I have to say that after having been in human-scaled Gyeongju, when we popped up out of the Seoul train station and saw all the big glass buildings, I felt like Mary Tyler Moore arriving in the big city! Big city indeed, it’s the 4th largest metropolitan area in the world. Everything is huge, spaces are vast. Going to somewhere across town is a day trip.

Not every vista is dystopian, it’s surrounded by mountains and there’s a ton of great parks.

The old defensive walls

Modern Seoul is all shiny and standard issue, but what I liked best is finding vestiges of its past self. Cities are palimpsests, you can never entirely erase what went before. There are always traces.

I think the best part about Seoul is ditching down alleyways to find the hidden places. This was our favorite cafe.

Accidental film noir

It’s an event here to dress in traditional Hanok garb and go to the former palaces to walk around and take selfies.

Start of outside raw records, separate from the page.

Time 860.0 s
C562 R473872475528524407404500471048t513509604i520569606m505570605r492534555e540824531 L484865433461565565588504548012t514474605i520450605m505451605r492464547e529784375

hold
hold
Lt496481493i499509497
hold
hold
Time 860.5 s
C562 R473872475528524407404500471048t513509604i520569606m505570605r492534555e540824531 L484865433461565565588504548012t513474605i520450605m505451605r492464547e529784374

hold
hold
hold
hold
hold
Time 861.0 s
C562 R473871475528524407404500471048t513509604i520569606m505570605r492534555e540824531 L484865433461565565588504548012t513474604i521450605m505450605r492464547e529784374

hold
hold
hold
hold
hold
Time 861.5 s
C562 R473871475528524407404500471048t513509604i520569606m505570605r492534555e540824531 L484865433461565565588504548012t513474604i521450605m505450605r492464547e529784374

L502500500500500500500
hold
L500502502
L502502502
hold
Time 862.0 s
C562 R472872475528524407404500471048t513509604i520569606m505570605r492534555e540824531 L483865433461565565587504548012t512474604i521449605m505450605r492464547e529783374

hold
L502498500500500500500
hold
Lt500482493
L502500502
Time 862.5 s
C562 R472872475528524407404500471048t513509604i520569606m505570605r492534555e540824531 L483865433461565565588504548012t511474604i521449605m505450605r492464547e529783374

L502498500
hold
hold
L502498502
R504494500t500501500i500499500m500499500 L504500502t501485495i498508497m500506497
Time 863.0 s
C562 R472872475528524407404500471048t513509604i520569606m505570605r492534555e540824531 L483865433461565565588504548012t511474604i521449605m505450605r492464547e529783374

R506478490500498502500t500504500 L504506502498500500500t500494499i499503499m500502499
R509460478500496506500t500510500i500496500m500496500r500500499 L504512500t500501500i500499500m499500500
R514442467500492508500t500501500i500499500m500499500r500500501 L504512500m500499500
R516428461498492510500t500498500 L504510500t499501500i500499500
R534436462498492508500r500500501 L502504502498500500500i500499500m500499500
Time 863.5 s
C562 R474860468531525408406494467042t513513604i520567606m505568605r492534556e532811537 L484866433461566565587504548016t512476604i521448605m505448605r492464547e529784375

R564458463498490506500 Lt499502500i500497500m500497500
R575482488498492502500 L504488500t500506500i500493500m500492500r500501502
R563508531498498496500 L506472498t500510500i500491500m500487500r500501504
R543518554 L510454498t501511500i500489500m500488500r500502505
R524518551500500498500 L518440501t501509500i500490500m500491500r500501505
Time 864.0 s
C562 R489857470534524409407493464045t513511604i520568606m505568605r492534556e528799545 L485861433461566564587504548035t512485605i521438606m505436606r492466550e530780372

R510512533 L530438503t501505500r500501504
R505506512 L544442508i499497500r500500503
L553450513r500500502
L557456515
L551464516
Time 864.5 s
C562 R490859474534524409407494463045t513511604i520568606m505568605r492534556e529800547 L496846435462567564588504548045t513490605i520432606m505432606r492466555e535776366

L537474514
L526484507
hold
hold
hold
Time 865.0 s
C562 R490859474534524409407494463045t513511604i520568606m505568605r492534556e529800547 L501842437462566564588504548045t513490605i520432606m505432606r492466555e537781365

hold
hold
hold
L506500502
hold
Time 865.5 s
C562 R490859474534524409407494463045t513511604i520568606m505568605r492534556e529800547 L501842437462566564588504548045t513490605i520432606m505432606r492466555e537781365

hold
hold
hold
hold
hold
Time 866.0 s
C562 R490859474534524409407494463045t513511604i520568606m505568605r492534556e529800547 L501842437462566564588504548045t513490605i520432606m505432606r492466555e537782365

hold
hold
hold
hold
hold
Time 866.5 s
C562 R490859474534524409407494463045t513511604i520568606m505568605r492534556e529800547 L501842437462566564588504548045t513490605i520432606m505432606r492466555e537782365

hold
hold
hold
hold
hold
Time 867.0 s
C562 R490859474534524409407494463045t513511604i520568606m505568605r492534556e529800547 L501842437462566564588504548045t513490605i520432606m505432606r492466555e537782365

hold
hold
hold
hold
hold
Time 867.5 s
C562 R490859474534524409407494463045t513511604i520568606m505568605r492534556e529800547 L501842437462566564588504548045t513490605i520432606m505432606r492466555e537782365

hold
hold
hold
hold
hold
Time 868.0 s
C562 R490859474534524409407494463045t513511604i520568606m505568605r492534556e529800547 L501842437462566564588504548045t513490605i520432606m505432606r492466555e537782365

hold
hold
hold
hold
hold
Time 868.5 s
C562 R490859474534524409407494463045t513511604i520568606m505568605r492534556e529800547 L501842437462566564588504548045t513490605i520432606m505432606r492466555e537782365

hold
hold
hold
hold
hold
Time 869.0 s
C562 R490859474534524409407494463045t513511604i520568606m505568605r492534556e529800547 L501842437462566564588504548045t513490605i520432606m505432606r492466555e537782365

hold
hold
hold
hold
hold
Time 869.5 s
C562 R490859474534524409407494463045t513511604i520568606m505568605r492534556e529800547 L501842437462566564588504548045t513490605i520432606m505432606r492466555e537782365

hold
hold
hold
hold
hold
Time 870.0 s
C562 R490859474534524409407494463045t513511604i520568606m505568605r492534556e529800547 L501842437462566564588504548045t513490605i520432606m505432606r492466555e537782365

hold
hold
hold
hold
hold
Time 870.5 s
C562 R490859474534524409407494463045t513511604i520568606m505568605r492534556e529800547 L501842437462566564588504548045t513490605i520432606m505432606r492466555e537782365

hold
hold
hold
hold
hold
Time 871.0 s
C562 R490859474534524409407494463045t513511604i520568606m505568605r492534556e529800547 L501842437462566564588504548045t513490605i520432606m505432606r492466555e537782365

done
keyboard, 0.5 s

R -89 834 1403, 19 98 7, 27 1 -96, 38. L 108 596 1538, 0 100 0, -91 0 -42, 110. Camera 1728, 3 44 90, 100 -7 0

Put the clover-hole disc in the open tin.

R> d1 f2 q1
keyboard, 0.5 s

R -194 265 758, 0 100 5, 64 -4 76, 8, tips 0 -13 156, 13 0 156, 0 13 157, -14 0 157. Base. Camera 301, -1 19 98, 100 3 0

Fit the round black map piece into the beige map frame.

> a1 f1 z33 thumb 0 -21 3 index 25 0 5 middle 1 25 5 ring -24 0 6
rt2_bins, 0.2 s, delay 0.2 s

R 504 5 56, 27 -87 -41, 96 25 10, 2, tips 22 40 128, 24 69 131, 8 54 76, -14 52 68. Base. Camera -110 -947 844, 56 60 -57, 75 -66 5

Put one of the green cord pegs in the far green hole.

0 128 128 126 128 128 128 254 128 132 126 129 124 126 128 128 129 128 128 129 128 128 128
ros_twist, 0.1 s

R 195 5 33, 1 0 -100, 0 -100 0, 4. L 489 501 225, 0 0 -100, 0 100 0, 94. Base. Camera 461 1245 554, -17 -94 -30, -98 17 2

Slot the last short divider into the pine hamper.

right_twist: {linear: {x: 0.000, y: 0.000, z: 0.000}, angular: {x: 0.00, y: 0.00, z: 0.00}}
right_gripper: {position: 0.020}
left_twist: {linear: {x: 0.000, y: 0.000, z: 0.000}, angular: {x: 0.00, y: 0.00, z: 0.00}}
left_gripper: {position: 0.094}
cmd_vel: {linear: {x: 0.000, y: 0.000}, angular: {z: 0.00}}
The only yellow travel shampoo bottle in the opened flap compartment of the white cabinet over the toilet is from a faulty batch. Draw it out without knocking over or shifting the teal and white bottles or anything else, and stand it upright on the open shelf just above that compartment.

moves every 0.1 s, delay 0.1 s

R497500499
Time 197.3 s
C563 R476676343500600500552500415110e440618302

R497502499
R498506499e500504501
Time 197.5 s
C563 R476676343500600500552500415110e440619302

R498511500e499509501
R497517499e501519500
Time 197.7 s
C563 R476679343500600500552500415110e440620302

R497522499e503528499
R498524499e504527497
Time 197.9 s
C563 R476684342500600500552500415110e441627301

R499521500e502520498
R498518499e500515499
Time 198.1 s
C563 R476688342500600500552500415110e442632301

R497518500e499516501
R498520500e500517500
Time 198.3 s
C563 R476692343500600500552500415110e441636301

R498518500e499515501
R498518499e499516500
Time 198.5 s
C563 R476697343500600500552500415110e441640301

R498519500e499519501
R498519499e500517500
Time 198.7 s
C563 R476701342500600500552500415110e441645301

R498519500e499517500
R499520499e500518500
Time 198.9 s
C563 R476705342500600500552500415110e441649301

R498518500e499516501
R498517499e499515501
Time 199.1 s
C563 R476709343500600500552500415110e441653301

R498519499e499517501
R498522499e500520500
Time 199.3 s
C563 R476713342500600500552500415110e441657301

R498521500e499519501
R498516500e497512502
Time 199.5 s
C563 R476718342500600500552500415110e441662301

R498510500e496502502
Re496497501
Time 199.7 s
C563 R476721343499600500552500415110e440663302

Boy band boys are big, big stars. We stayed near the corporate headquarters for a main K-pop label. Everyday we were treated to selfie swarms in front of the nondescript glass international style skyscraper and especially in front of any image of the stars. I found it incomprehensible. They’re corporate creations, The Monkees meets Brave New World.

Humans cosplaying as AI
One of the bazillion boy band cafes

In other worship, temples abound

The temple of Charlie Brown

But the thing I’ll most associate with Seoul is iced americano coffee in plastic cups, to go. There’s not much cafe culture here. Koreans work more hours than anyone and the government has proposed increasing the workweek. Drink it down and get back on it.

We’re slackers, we sit

Lest you think this stop was a dud, let me assure you that we’re delighted to have visited Seoul. This is why we travel: to see how people live and arrange their lives, to get a firsthand look at what they think is important, what gets saved and what gets destroyed. To find out what it’s like, not to get more of what I like. Iced americanos are now tied up with my understanding of what it is to be Korean in a way that statistics on working hours never could.

Random foreign words are popular for store names in Korea. I should do a whole photo collection of them. This is a jewelry shop called Leave! Um ok. We’re outta here. Next up: Hanoi!